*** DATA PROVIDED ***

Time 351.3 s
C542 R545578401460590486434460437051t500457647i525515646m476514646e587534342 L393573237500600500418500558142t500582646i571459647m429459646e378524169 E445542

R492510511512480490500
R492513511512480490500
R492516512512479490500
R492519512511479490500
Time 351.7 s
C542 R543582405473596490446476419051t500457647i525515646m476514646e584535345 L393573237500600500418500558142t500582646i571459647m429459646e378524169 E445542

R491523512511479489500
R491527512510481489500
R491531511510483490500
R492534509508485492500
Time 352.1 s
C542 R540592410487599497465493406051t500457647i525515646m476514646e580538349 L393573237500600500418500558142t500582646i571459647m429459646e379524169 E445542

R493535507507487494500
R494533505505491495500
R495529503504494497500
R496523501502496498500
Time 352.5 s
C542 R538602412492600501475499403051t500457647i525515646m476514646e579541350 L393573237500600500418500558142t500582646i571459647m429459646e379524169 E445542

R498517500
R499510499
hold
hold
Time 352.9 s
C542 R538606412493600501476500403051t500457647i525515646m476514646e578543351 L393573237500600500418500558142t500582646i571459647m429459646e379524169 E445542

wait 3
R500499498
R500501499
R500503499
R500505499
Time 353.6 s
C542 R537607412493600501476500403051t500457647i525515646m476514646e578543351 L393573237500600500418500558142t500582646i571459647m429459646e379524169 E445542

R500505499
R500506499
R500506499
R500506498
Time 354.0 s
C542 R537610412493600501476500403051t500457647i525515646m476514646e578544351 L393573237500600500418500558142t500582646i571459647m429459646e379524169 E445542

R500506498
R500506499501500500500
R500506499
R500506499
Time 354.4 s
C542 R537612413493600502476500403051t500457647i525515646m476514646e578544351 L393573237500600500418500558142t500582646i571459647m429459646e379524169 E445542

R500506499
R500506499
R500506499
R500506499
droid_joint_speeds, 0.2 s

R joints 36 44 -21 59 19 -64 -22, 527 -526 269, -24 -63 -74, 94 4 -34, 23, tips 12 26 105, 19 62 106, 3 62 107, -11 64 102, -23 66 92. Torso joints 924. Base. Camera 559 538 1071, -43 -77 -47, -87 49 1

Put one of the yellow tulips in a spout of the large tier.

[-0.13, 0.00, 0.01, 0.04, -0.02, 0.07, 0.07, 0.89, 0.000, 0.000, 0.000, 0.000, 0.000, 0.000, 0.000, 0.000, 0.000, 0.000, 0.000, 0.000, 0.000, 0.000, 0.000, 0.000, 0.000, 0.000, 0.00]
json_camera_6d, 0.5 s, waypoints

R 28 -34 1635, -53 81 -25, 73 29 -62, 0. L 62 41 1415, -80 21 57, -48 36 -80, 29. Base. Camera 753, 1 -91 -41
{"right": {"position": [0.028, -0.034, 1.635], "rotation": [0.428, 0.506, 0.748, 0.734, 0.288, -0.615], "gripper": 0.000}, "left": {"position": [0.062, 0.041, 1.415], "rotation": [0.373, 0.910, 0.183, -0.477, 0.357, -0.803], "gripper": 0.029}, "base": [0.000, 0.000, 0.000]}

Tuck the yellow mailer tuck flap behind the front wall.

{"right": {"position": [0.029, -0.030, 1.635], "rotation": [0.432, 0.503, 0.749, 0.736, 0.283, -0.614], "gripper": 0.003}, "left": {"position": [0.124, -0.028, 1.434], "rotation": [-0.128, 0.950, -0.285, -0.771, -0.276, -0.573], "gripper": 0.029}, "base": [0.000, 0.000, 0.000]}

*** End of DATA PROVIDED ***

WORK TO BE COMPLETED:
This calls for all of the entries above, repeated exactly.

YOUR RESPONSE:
Time 351.3 s
C542 R545578401460590486434460437051t500457647i525515646m476514646e587534342 L393573237500600500418500558142t500582646i571459647m429459646e378524169 E445542

R492510511512480490500
R492513511512480490500
R492516512512479490500
R492519512511479490500
Time 351.7 s
C542 R543582405473596490446476419051t500457647i525515646m476514646e584535345 L393573237500600500418500558142t500582646i571459647m429459646e378524169 E445542

R491523512511479489500
R491527512510481489500
R491531511510483490500
R492534509508485492500
Time 352.1 s
C542 R540592410487599497465493406051t500457647i525515646m476514646e580538349 L393573237500600500418500558142t500582646i571459647m429459646e379524169 E445542

R493535507507487494500
R494533505505491495500
R495529503504494497500
R496523501502496498500
Time 352.5 s
C542 R538602412492600501475499403051t500457647i525515646m476514646e579541350 L393573237500600500418500558142t500582646i571459647m429459646e379524169 E445542

R498517500
R499510499
hold
hold
Time 352.9 s
C542 R538606412493600501476500403051t500457647i525515646m476514646e578543351 L393573237500600500418500558142t500582646i571459647m429459646e379524169 E445542

wait 3
R500499498
R500501499
R500503499
R500505499
Time 353.6 s
C542 R537607412493600501476500403051t500457647i525515646m476514646e578543351 L393573237500600500418500558142t500582646i571459647m429459646e379524169 E445542

R500505499
R500506499
R500506499
R500506498
Time 354.0 s
C542 R537610412493600501476500403051t500457647i525515646m476514646e578544351 L393573237500600500418500558142t500582646i571459647m429459646e379524169 E445542

R500506498
R500506499501500500500
R500506499
R500506499
Time 354.4 s
C542 R537612413493600502476500403051t500457647i525515646m476514646e578544351 L393573237500600500418500558142t500582646i571459647m429459646e379524169 E445542

R500506499
R500506499
R500506499
R500506499
droid_joint_speeds, 0.2 s

R joints 36 44 -21 59 19 -64 -22, 527 -526 269, -24 -63 -74, 94 4 -34, 23, tips 12 26 105, 19 62 106, 3 62 107, -11 64 102, -23 66 92. Torso joints 924. Base. Camera 559 538 1071, -43 -77 -47, -87 49 1

Put one of the yellow tulips in a spout of the large tier.

[-0.13, 0.00, 0.01, 0.04, -0.02, 0.07, 0.07, 0.89, 0.000, 0.000, 0.000, 0.000, 0.000, 0.000, 0.000, 0.000, 0.000, 0.000, 0.000, 0.000, 0.000, 0.000, 0.000, 0.000, 0.000, 0.000, 0.00]
json_camera_6d, 0.5 s, waypoints

R 28 -34 1635, -53 81 -25, 73 29 -62, 0. L 62 41 1415, -80 21 57, -48 36 -80, 29. Base. Camera 753, 1 -91 -41
{"right": {"position": [0.028, -0.034, 1.635], "rotation": [0.428, 0.506, 0.748, 0.734, 0.288, -0.615], "gripper": 0.000}, "left": {"position": [0.062, 0.041, 1.415], "rotation": [0.373, 0.910, 0.183, -0.477, 0.357, -0.803], "gripper": 0.029}, "base": [0.000, 0.000, 0.000]}

Tuck the yellow mailer tuck flap behind the front wall.

{"right": {"position": [0.029, -0.030, 1.635], "rotation": [0.432, 0.503, 0.749, 0.736, 0.283, -0.614], "gripper": 0.003}, "left": {"position": [0.124, -0.028, 1.434], "rotation": [-0.128, 0.950, -0.285, -0.771, -0.276, -0.573], "gripper": 0.029}, "base": [0.000, 0.000, 0.000]}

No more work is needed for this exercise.